2つの高気圧で前線停滞 西日本大雨に注意、東日本は週明けまで晴天続く

 福岡、大分両県で5日に発生した記録的な大雨は、日本海側と太平洋側の2つの高気圧に挟まれて停滞した梅雨前線に、暖かく湿った風が吹き込んだことで発生した。

 7日朝には日本海側の高気圧が弱まり、前線がやや北上。関東以東では週明けまで晴れ間が続くが、前線のかかる西日本では大雨に警戒が必要だ。

 気象庁によると、列島周辺は5日、勢力を増した日本海側の高気圧により前線が南下。九州北部付近で、同様に勢力を増した太平洋高気圧との間に挟まれて停滞した。そこへ暖かく湿った風が太平洋高気圧の縁を回って流れ込み、前線とぶつかることで積乱雲が列のように連なる「線状降水帯」が形成され、大雨となった。

 さらに、東シナ海の海面水温が7月から平年より1、2度高い状態になったため大気中の水蒸気量が増え、積乱雲の発達が促された可能性があるという。

 2つの高気圧は勢力が拮抗(きっこう)したまま前線は停滞。九州北部では6日も雨が続いたが、7日朝に日本海側の高気圧が弱まり東側へ移動したことで、前線は近畿付近まで北上している。

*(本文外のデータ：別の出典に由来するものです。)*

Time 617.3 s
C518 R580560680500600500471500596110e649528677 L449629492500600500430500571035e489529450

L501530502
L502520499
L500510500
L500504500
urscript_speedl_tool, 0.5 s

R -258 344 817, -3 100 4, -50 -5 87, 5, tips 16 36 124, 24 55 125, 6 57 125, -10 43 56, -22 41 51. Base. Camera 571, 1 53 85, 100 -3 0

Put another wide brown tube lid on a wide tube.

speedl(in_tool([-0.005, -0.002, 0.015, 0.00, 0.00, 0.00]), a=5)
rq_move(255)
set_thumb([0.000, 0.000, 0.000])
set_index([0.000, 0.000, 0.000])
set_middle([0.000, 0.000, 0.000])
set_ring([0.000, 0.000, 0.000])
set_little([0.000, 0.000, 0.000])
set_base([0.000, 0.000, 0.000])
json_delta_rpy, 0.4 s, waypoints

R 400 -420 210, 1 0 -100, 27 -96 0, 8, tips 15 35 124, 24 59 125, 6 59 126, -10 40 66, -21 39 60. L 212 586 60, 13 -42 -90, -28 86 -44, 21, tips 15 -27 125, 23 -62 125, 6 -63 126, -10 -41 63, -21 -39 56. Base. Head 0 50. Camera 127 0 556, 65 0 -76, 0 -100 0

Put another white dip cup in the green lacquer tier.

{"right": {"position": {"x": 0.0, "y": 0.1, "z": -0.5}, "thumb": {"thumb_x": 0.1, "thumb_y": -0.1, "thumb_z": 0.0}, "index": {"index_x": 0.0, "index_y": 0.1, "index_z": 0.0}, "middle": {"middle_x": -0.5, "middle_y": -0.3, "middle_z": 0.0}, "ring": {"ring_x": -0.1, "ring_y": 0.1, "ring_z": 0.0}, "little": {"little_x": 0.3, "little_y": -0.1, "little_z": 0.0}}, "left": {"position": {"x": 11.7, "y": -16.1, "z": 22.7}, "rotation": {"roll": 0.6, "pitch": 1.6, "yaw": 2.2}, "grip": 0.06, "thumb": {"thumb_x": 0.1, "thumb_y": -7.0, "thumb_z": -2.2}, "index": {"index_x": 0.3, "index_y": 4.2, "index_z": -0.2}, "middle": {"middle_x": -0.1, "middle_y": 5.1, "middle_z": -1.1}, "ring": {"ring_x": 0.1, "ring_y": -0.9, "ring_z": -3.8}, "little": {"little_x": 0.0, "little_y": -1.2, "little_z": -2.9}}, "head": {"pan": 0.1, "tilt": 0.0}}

 気象庁の予報では、前線はしばらく停滞し、今後も暖かく湿った風は流れ込み続ける。

 西日本では大雨が降る恐れがある一方、関東より東は高気圧に覆われ、東京は最高気温30度以上の真夏日が続きそうだ。

 同庁の松本積主任予報官は「暖かく湿った風に上昇気流が組み合わさると積乱雲が発達する。前線に近い地域では大雨に注意が必要」としている。